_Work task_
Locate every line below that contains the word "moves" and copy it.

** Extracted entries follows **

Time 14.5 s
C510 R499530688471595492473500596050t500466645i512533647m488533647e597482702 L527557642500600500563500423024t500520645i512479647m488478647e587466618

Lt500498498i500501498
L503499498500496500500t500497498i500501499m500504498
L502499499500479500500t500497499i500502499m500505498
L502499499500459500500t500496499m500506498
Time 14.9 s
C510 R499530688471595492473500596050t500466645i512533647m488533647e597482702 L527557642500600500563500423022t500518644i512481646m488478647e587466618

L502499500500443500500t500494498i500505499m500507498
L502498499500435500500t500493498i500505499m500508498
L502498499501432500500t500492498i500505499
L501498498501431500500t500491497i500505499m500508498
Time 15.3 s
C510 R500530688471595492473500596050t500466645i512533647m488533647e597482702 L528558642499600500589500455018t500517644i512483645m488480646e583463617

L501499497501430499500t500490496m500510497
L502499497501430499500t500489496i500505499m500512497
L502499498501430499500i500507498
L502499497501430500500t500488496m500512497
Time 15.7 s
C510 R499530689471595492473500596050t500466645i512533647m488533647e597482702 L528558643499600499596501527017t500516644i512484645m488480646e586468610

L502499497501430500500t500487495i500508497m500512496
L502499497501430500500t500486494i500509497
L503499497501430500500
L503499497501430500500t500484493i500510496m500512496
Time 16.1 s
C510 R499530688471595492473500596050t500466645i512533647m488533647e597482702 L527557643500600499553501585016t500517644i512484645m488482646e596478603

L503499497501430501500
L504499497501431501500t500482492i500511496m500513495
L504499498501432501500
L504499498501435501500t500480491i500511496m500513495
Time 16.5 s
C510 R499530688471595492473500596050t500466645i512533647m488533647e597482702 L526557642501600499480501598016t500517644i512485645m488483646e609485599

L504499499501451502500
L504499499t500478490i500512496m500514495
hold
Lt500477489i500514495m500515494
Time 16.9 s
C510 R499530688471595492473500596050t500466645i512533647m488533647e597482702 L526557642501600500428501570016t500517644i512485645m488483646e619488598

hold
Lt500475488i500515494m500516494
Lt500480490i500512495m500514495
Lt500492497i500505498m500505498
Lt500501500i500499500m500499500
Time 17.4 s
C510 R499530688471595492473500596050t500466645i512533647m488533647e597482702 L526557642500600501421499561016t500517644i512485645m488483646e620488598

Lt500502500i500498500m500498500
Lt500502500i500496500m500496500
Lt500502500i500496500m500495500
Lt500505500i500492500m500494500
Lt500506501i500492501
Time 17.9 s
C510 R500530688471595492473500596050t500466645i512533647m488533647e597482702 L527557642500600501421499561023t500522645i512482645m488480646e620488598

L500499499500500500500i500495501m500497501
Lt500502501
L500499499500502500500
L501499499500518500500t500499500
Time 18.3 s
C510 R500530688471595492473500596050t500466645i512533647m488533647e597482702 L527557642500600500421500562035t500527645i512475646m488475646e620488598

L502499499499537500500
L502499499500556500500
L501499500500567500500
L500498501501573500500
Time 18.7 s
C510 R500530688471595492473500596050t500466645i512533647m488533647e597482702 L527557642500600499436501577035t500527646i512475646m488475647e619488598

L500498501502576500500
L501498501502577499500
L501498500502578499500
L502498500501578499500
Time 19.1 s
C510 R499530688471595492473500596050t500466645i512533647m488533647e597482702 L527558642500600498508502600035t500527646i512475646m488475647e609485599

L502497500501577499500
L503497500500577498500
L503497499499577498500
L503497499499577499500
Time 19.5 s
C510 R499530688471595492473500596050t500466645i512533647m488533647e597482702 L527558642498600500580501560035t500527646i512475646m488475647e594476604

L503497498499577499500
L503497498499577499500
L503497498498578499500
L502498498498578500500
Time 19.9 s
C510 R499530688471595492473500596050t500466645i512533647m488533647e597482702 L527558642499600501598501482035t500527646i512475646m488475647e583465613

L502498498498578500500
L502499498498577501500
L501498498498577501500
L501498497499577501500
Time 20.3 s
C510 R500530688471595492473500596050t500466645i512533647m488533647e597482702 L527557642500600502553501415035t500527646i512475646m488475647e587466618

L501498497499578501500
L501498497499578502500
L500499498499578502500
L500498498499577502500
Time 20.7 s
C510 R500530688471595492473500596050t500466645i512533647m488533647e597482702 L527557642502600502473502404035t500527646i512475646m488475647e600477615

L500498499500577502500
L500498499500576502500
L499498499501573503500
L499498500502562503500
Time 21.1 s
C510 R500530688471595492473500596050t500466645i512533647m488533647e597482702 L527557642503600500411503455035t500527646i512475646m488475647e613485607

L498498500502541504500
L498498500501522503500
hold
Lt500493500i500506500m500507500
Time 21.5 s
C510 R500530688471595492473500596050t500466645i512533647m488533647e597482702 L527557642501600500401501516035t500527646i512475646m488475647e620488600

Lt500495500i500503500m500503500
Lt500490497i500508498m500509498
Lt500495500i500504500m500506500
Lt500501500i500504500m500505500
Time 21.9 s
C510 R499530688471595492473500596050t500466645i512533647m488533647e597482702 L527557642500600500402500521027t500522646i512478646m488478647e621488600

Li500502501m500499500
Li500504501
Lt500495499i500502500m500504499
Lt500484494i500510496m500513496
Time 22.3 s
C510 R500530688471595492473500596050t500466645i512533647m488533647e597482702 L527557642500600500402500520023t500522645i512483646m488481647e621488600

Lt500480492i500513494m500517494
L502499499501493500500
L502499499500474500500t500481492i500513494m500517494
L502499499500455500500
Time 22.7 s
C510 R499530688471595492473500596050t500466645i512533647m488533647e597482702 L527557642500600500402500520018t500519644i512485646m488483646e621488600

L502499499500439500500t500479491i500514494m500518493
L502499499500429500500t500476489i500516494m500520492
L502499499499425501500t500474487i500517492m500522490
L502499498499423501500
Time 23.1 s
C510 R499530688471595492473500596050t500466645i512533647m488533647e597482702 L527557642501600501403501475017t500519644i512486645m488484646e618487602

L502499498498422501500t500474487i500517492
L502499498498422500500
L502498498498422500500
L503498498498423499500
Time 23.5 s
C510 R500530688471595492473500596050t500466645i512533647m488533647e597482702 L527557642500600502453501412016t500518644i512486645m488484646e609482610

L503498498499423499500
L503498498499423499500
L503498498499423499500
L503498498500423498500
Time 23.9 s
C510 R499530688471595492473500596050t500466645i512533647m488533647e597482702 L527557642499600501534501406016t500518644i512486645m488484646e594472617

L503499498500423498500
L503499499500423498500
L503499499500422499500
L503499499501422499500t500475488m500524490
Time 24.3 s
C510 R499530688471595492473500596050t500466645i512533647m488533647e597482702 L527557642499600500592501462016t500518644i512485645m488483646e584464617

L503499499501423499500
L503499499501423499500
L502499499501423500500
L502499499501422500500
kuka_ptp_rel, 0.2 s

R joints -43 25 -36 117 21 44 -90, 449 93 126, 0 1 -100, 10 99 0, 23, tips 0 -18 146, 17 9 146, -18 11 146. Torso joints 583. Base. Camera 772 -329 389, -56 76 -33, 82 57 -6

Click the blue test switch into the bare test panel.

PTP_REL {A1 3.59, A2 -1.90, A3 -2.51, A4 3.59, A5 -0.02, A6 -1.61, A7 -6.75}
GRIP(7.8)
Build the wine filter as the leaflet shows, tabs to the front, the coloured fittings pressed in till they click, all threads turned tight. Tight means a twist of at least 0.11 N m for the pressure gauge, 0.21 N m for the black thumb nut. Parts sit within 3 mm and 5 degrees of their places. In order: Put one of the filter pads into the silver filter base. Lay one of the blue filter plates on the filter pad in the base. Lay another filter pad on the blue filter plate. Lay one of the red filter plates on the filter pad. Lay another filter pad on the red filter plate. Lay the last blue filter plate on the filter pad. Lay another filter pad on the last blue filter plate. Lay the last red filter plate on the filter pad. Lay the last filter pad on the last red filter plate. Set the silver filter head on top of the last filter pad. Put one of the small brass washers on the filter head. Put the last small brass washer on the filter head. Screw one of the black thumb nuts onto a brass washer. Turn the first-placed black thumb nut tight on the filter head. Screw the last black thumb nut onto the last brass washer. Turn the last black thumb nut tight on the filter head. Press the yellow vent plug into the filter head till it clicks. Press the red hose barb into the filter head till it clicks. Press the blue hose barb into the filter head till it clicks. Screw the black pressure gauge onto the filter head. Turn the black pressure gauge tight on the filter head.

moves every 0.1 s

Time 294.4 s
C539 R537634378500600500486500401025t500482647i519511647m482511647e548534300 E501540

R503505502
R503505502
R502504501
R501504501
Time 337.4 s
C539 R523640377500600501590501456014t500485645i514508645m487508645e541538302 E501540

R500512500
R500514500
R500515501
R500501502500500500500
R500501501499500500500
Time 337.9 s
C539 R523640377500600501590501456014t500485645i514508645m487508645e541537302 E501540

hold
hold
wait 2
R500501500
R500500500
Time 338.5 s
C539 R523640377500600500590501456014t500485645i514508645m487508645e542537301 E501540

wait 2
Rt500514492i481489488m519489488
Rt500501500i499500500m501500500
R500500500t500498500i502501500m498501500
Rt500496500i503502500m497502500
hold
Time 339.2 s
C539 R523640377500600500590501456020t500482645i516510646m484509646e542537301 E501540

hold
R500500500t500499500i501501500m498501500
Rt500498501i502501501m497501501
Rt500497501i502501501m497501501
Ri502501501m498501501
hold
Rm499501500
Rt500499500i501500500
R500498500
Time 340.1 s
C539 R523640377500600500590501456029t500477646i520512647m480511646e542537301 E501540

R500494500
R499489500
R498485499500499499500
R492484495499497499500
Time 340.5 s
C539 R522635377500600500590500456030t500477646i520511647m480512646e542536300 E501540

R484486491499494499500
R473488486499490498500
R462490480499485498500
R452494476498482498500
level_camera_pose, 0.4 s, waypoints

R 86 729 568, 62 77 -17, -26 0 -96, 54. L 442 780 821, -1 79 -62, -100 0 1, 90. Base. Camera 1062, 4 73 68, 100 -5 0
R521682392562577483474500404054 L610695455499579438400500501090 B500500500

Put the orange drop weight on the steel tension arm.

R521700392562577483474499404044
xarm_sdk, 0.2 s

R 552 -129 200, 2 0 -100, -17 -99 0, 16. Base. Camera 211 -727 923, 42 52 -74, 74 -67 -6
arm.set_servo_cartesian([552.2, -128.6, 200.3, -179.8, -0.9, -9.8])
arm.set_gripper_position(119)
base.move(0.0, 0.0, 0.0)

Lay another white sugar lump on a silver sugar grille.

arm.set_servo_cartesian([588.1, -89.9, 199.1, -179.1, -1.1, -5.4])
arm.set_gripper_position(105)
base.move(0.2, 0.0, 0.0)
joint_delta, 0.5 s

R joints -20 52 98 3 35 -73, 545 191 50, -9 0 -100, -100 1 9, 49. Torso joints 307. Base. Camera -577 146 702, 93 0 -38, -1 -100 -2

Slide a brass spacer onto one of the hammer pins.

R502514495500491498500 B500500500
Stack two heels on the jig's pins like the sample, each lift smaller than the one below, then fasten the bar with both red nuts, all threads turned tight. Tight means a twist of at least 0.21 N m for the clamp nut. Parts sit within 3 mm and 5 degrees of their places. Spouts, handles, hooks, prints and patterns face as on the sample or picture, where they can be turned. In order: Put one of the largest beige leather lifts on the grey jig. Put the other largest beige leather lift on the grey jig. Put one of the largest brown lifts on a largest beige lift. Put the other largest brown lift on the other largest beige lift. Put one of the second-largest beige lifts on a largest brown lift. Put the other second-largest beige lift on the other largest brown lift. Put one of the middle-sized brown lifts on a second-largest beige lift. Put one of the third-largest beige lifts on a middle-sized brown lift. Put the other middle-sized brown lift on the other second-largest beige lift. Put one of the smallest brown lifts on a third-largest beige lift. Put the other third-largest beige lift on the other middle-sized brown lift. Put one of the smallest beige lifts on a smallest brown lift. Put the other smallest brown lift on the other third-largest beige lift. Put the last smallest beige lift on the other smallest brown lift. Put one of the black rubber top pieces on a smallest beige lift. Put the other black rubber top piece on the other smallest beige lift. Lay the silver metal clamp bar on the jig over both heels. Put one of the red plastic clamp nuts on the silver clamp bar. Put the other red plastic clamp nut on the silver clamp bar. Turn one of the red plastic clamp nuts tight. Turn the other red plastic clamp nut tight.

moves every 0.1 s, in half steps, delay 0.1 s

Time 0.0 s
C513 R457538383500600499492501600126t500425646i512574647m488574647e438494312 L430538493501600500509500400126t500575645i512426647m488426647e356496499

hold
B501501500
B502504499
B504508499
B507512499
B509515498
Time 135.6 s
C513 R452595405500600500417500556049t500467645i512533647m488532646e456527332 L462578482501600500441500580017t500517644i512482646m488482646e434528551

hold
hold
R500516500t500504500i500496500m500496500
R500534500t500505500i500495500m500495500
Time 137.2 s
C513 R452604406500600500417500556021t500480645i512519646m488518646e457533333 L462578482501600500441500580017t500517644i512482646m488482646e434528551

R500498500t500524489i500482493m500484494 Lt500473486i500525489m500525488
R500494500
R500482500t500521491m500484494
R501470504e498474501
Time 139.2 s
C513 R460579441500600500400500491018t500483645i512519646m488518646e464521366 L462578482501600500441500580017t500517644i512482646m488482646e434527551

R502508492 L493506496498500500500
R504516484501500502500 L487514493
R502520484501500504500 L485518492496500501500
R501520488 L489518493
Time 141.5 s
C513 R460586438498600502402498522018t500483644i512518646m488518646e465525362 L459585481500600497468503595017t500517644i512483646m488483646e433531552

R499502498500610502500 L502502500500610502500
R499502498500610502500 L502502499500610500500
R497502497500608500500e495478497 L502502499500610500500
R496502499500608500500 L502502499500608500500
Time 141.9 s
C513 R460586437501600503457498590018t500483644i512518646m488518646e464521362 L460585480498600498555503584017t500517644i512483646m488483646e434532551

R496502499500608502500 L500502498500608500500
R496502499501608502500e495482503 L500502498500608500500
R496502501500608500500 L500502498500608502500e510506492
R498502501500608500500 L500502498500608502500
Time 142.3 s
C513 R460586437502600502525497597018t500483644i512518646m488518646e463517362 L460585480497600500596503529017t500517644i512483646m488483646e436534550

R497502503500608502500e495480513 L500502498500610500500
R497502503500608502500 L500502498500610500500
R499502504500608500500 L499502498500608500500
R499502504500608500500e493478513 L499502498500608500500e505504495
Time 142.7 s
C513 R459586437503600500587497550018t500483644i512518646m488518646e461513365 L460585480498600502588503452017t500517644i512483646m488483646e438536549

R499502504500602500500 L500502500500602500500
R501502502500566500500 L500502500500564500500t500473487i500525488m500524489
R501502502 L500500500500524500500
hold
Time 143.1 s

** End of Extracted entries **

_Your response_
moves every 0.1 s
moves every 0.1 s, in half steps, delay 0.1 s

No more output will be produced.